Create the Difference of Gaussian (DoG) stack

To create a difference-of-Gaussian stack, all you need to do is subtract each layer from the layer following. Create a method that does this using this template:

%diff = findDiffOfGaussianStack(stack)
%
% Create Difference-of-Gaussian stack from stack of Gaussian images
%
%   stack - three-dimensional array, where stack(:,:,i) is a  
%           gaussian-filtered image.
%
%   diff - the difference-of-gaussian stack.
%
% See filterStack -- creates stack of Gaussian images

% Author: Phileas Fogg
% Term: Winter 2012-2013
% Course: CS498 - Computer Vision
% Assignment: Lab 4 - SIFT interest-point detection

function diff = findDiffOfGaussianStack(stack)

Find interest-points

You may want to develop this next method as a script, and then convert it to a method once it is working.
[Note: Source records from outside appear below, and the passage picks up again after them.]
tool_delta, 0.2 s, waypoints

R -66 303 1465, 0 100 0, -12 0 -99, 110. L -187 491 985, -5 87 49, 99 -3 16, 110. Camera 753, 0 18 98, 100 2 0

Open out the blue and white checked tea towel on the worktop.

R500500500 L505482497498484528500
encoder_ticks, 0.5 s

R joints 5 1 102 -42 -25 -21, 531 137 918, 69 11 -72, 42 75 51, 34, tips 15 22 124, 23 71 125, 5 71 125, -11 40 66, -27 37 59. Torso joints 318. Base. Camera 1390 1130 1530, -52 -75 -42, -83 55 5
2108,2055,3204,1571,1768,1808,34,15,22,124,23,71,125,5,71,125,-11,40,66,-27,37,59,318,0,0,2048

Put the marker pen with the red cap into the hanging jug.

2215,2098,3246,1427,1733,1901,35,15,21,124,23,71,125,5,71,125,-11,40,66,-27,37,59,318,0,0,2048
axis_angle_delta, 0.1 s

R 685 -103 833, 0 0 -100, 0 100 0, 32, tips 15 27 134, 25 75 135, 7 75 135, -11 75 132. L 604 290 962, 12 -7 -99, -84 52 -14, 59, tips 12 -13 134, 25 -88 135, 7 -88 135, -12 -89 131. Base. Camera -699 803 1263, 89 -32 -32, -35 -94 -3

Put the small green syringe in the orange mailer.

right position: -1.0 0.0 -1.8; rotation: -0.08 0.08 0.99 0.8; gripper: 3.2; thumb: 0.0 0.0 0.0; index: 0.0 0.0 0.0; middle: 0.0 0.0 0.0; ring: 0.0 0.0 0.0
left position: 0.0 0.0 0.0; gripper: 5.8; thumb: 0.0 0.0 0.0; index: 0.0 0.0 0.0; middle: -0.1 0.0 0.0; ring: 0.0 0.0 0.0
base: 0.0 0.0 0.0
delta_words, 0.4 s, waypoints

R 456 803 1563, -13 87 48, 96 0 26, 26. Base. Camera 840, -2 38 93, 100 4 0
This allows all your local variables to be in the workspace, and if an error occurs, you can see what their values are at the time of an error. An alternative method is to use the Matlab commands dbstop if error and dbclear if error to enable/disable going into debug mode when an error occurs. See other useful commands for debugging in the table at the start of the lab.

The interest-points are simply the minima and maxima of the DoG stack. In particular, these are the points that are either greater than or smaller than the 26 points that are nearest neighbors both in the image plane around them, and in the plane above and below. (See the figure in the text.) The function imregionalmax can be used to find the maxima that meet this criteria: maxStack = imregionalmax(diff);. To find the minima simply run imregionalmax on the image -diff. This function returns a logical image, that is, an image where all values are "true" or "false". The "true" values in this image mark the locations of the maxima. Be sure not to accept any points at the edges of the image, or in the top or bottom images of the stack. imregionalmax will return this.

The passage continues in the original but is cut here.